Hello to all my fellow nurses. When I was a nursing student, I was always warned of old (referring to age and experience) nurses eating their young. I experience this when I was in my first year in nursing, but I feel like the "eat your young" thing is way beyond to an old term "bullying". My background... I'm a 31 y/o male and been a registered nurse for 6 yrs. now (2 yrs in Telemetry and 4 yrs in ICU).
I decided to post this to hear from what you guys experience in the work place. The story goes... when I was working in telemetry, I kept getting pick-on and teased by my co-workers. I guess, I was the ONLY young and the ONLY guy in the unit. My co-workers in telemetry always love to talk about family, relationship, and what's annoying, their life in the bedroom. I'm a joker and am always known for bringing smile on everyone and to all my patients. I had 2 confrontations with 2 female colleagues during my first years of my nursing career. The first one was a miserable woman who always had an argument with everyone. I always stood up for what was right. One day, we were assigned on the same team. I already received my assignment and wanted mine. When I refused to give up my assignment, she reported me to the nursing supervisor. I was mad and I told her, "I don't know what's your problem. Why are you so miserable to everyone? Maybe you don't get enough attention from home." She flipped, rubbed her breast in front of me and my charge nurse and told me "honey with these big breast I have, I get them every single day." I was not even referring to whatever she was referring. That was one incident. Another incident was I was joking with my good friend about a fart joke and this other lady was ease dropping. She told everyone that I make fart jokes because my butt-hole maybe big and that I get it down there. I was mad for such assumption. Apparently, my hospital is small and ghetto that if I bring these problems to human resource, nothing would be done. I kept my skin tough and I left telemetry to go to ICU. I was hoping to have a peace of mind, but I'm getting to realize, no one is nice in nursing
. Everyone eats each other.
I've been in the ICU for 4 yrs. now. My goal for going to ICU was to get my experience and go to CRNA school, but I don't know about that anymore. I took my CCRN last year and felt so motivated, but my gut is telling me to do something else. Anyway, let me get back to my story. When I went to ICU, I thought that was it. My dream job until I retire (LOL). I love ICU, but I don't like my co-workers anymore. In our ICU, I am the youngest and ONLY male nurse. People always ask if I have a girlfriend. They constantly try to match me up with someone. There's this one particular woman who always ask me when I will get married. I think relationship and marital questions are VERY personal. My answer to my co-workers were always... "why are you so concerned about my life when you're not even my mother?" (Too defensive, I'm just tired of it.) My 2nd year in ICU, people speculate whether I am gay or not. I decided to post this on allnurses because last month, 2 of my co-workers told me the most HURTFUL thing anyone can say. The flu was a big thing this year and apparently I caught it. I got sick for a while, and recently got over a nasal infection. One of my co-worker made a comment about my cold last month. She told me that I should get checked for AIDS because of my cold. Then 2 weeks ago, I asked another co-worker regarding azithromycin and nasonex. She was so ignorant and told me, "OMG, maybe you have HIV now." I told all my friends and my sister because I did not know how to deal with it. It's VERY HURTFUL
. I have not DONE anything to my co-workers. I'm so nice to everyone. My sister and friends advised me to "IGNORE" them and that I should just focus on my work, no socializing. I've been doing it, but it's not a good working environment when you don't like anyone. WHAT SHOULD I DO??? ANY ADVICE???

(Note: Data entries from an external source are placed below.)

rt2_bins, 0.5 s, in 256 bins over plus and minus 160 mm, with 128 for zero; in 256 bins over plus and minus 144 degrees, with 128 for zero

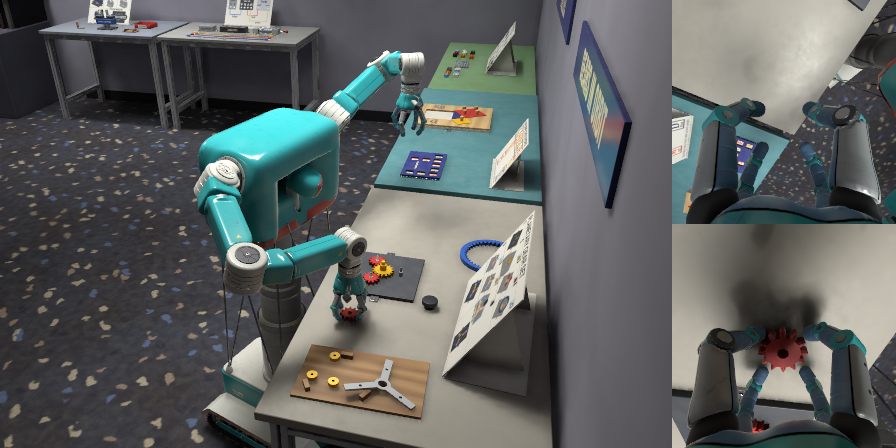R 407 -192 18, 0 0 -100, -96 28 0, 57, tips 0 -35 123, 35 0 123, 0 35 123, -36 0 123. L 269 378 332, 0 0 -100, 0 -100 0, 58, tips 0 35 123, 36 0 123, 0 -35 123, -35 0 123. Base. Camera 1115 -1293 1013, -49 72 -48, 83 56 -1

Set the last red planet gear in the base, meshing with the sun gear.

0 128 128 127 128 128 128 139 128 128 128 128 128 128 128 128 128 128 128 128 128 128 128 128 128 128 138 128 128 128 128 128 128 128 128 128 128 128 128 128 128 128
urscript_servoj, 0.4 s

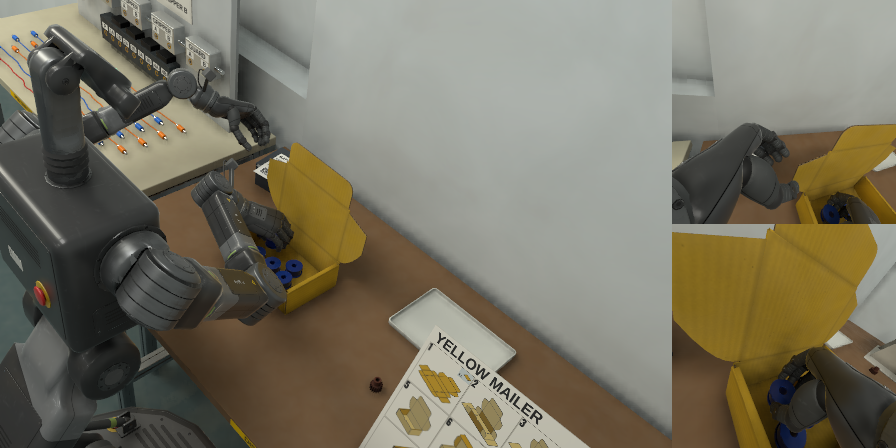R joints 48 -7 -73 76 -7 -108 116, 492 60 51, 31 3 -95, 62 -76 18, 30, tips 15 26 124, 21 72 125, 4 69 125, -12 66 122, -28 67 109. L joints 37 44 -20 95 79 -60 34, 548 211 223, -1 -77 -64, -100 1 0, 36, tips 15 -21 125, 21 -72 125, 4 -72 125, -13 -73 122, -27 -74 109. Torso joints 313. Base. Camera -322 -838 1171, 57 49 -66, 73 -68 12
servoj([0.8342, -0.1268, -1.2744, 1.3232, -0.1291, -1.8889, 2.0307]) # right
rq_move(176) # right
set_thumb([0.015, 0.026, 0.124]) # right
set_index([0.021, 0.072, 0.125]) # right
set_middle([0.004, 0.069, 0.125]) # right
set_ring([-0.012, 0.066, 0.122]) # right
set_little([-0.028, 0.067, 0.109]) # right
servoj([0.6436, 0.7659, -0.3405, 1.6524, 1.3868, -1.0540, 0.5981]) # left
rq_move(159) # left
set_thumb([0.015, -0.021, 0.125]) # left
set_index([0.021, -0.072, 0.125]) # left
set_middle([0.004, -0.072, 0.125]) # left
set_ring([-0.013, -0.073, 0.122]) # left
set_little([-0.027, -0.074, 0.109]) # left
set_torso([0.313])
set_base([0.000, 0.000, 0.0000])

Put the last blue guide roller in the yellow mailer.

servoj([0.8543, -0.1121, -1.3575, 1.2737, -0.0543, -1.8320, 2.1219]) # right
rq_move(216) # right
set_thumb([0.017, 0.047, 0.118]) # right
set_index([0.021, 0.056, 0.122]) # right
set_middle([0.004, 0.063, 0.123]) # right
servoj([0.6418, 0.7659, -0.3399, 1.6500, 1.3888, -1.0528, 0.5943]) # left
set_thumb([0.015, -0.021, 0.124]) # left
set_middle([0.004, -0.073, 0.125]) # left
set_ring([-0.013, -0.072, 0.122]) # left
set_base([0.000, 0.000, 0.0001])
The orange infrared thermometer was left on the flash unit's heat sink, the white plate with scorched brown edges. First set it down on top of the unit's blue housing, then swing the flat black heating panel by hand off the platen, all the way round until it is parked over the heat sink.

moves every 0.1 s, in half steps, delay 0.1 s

One of my old co-workers was being bullied too, but she decided to leave, go to school full-time and work per-diem 2 yrs. ago. I'm in the process of applying for my masters in nursing right now, but I'm sure I won't be staying long with this hospital. I have no one to report the problem to.
I LOVE nursing and I LOVE to work in a VERY professional environment.
Thank you for your great advice Nicugal. I think I need to go back to working hospitals in Manhattan. I think the reason why I stick with my hospital this long is because I just live a block from it. I enjoy the convenience, but I don't think the convenience is worth it with an environment like this.
Last edit by erwindt on Mar 24, '13
: Reason: grammar
I love allnurses.com. Since I was a student, I come to this site to find support and word of encouragement from others. Thank you all for your feedback. You're right gaonsi. They envy me. I was voted as Rookie of the year few years ago. Maybe that or maybe because I am in-charge most of the time at work and I also balanced our unit schedule. I am giving some hard thoughts of moving to NYU Langone Medical Center or Bellvue Hospital in the city. I have already vested 5 yrs on my NYSNA. Since this whole problem, I've been very quiet at work and people realize that I don't talk that much anymore. I just do my work and go home. The word friendship doesn't exist in nursing.